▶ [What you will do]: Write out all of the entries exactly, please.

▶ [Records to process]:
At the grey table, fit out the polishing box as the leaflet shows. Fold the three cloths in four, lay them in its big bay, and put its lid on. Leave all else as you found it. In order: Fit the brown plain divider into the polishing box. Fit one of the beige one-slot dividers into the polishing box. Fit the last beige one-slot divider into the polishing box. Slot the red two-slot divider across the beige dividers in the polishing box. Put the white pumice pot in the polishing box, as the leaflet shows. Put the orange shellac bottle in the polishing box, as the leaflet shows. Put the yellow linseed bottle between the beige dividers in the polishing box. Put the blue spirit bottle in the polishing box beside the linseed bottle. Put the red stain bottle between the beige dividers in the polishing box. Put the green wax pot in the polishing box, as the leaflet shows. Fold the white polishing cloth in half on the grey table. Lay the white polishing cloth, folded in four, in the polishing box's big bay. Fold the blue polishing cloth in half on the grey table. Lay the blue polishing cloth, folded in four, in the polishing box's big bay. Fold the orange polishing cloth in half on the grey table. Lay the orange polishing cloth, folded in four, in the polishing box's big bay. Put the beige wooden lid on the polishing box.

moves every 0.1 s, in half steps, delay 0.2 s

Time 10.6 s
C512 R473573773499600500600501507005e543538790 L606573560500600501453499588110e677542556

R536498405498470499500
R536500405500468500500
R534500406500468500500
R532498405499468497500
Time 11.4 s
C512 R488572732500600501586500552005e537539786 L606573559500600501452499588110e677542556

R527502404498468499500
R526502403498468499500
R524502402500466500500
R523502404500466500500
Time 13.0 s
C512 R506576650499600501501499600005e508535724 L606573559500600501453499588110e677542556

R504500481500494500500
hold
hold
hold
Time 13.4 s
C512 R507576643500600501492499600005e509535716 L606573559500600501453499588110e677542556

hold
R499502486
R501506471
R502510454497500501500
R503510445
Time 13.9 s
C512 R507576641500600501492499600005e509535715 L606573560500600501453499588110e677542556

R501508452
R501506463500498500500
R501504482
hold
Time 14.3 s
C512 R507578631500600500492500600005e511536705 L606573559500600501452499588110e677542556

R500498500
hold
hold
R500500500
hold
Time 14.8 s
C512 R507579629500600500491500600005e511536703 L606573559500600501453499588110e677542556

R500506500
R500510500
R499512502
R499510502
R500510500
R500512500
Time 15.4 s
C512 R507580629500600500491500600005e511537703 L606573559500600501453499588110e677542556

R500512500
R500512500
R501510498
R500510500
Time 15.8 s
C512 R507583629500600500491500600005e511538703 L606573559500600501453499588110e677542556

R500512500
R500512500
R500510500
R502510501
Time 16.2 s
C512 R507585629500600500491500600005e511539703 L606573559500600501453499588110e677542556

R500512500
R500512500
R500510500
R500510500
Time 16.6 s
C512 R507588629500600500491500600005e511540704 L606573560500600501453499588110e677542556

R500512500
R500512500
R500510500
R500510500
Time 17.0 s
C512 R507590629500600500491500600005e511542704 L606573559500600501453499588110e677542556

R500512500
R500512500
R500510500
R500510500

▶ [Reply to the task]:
At the grey table, fit out the polishing box as the leaflet shows. Fold the three cloths in four, lay them in its big bay, and put its lid on. Leave all else as you found it. In order: Fit the brown plain divider into the polishing box. Fit one of the beige one-slot dividers into the polishing box. Fit the last beige one-slot divider into the polishing box. Slot the red two-slot divider across the beige dividers in the polishing box. Put the white pumice pot in the polishing box, as the leaflet shows. Put the orange shellac bottle in the polishing box, as the leaflet shows. Put the yellow linseed bottle between the beige dividers in the polishing box. Put the blue spirit bottle in the polishing box beside the linseed bottle. Put the red stain bottle between the beige dividers in the polishing box. Put the green wax pot in the polishing box, as the leaflet shows. Fold the white polishing cloth in half on the grey table. Lay the white polishing cloth, folded in four, in the polishing box's big bay. Fold the blue polishing cloth in half on the grey table. Lay the blue polishing cloth, folded in four, in the polishing box's big bay. Fold the orange polishing cloth in half on the grey table. Lay the orange polishing cloth, folded in four, in the polishing box's big bay. Put the beige wooden lid on the polishing box.

moves every 0.1 s, in half steps, delay 0.2 s

Time 10.6 s
C512 R473573773499600500600501507005e543538790 L606573560500600501453499588110e677542556

R536498405498470499500
R536500405500468500500
R534500406500468500500
R532498405499468497500
Time 11.4 s
C512 R488572732500600501586500552005e537539786 L606573559500600501452499588110e677542556

R527502404498468499500
R526502403498468499500
R524502402500466500500
R523502404500466500500
Time 13.0 s
C512 R506576650499600501501499600005e508535724 L606573559500600501453499588110e677542556

R504500481500494500500
hold
hold
hold
Time 13.4 s
C512 R507576643500600501492499600005e509535716 L606573559500600501453499588110e677542556

hold
R499502486
R501506471
R502510454497500501500
R503510445
Time 13.9 s
C512 R507576641500600501492499600005e509535715 L606573560500600501453499588110e677542556

R501508452
R501506463500498500500
R501504482
hold
Time 14.3 s
C512 R507578631500600500492500600005e511536705 L606573559500600501452499588110e677542556

R500498500
hold
hold
R500500500
hold
Time 14.8 s
C512 R507579629500600500491500600005e511536703 L606573559500600501453499588110e677542556

R500506500
R500510500
R499512502
R499510502
R500510500
R500512500
Time 15.4 s
C512 R507580629500600500491500600005e511537703 L606573559500600501453499588110e677542556

R500512500
R500512500
R501510498
R500510500
Time 15.8 s
C512 R507583629500600500491500600005e511538703 L606573559500600501453499588110e677542556

R500512500
R500512500
R500510500
R502510501
Time 16.2 s
C512 R507585629500600500491500600005e511539703 L606573559500600501453499588110e677542556

R500512500
R500512500
R500510500
R500510500
Time 16.6 s
C512 R507588629500600500491500600005e511540704 L606573560500600501453499588110e677542556

R500512500
R500512500
R500510500
R500510500
Time 17.0 s
C512 R507590629500600500491500600005e511542704 L606573559500600501453499588110e677542556

R500512500
R500512500
R500510500
R500510500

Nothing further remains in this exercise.